От быстрого бега немели ноги, сердце билось пойманной птицей и захватывало дыханье. Но царевич не сдавался, скользил вертлявою змейкою меж ног «робяток», падал в лужи, барахтался, вновь вырывался, пока сверстники не признали себя побеждёнными.
Увидев через окно перепачканного в грязи сына, Наталья Кирилловна сейчас же погнала его домой, раздела догола и уложила в постель.
«Робятки», тщетно прождав у крыльца возвращения «полковника», решили идти к царице с челобитного.
– Не можно нам без полковника, – поклонился Наталье Кирилловне долговязый Матвеев.
Царица укоризненно поглядела на посла.
– В кого, не возьму в толк, пошёл ты, Андрюшка? Нешто так обо мне да об иных кровных царских заботился родитель твой Артамон?

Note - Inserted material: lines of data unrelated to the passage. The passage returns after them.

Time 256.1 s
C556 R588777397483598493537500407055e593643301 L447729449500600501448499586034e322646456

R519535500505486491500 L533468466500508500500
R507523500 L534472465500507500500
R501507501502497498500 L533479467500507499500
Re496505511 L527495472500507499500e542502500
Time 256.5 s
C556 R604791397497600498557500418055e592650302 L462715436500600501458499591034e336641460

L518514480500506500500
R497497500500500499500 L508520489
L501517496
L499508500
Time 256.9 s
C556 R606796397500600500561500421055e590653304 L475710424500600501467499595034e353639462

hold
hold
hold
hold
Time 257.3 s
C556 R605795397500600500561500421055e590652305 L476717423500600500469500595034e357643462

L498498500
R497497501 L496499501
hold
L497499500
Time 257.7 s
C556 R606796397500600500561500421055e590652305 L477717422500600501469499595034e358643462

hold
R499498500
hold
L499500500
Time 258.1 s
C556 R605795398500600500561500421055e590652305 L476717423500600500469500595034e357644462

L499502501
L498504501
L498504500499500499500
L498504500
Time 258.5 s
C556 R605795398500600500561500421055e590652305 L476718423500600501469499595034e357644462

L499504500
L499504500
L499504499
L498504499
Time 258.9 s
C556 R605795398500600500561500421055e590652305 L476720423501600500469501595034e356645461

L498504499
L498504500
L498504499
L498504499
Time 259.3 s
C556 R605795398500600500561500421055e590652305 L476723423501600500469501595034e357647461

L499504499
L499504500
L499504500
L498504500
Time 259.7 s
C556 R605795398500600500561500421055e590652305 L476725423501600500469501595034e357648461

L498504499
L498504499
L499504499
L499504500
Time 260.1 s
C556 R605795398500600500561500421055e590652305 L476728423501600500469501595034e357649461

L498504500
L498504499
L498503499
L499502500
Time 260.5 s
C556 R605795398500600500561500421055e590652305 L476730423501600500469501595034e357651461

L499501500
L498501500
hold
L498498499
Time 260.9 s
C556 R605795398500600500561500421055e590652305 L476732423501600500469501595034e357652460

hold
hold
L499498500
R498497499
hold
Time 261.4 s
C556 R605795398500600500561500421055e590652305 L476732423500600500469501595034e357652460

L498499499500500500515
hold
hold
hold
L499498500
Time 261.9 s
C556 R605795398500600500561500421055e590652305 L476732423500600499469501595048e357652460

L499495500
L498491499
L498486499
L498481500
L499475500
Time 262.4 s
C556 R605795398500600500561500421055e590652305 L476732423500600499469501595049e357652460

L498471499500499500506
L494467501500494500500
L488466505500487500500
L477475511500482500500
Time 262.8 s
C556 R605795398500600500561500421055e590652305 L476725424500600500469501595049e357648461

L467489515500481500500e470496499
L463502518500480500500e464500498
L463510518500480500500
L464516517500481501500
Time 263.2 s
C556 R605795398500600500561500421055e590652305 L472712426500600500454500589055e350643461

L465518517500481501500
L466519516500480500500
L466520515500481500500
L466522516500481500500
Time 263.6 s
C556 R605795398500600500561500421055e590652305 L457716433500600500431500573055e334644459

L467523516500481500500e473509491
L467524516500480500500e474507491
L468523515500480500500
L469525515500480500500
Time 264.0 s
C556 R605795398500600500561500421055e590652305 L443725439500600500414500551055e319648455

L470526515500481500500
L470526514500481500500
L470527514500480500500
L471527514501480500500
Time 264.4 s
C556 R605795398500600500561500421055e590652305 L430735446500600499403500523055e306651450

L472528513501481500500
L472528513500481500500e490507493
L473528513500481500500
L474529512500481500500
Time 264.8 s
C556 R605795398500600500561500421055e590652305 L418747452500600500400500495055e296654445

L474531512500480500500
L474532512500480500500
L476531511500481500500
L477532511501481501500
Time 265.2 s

Виноватая улыбочка Матвеева все же тронула её. Она пожурила его ещё немного, скорее для порядка, чем со зла, и склонилась к заливающемуся горькими слезами царевичу:
– Ладно. Ужо будь по-вашему.
Пётр порывисто обнял мать.
– Удушишь! – с трудом вырвалась Наталья Кирилловна и с материнскою гордостью повернулась к стоявшим у порога ближним. – Эка силища у робёнка у малого!
Одетый спальниками, царевич сунулся было в сени, чтобы идти снова на двор, но мать решительно загородила дорогу.
– И в думках не держи, чтоб я ныне на хворь тебя отпустила. Пригож будешь и в терему.
Низкий теремок Петра полон «робятками». Расшалился царевич. Стонет под ним деревянный конь в богатом уборе позолоченными стременами и уздечкой, сияющей изумрудами. Поют стрелы, спущенные с посеребрённых луков, грозно развеваются пёстро расписанные знамёна, стучат, гулко бранятся, лязгают топорики, обушки, шестопёры[45], цымбальцы[46] исходят в развеселейшем переклике.
Но пуще общего гомона мелкая дробь, неугомонно сыплющаяся по всем углам хоромин и огромного усадебного двора.
То Пётр, закатив вдохновенно глаза, исступлённо бьёт в барабан.
Шагают роты, идут друг на друга, на лицах не детское увлечение забавой, а настоящая, неподдельная жажда ратного подвига. Ожесточённо мелькают крепко сжатые кулаки, ручьями льётся кровь из разбитых носов.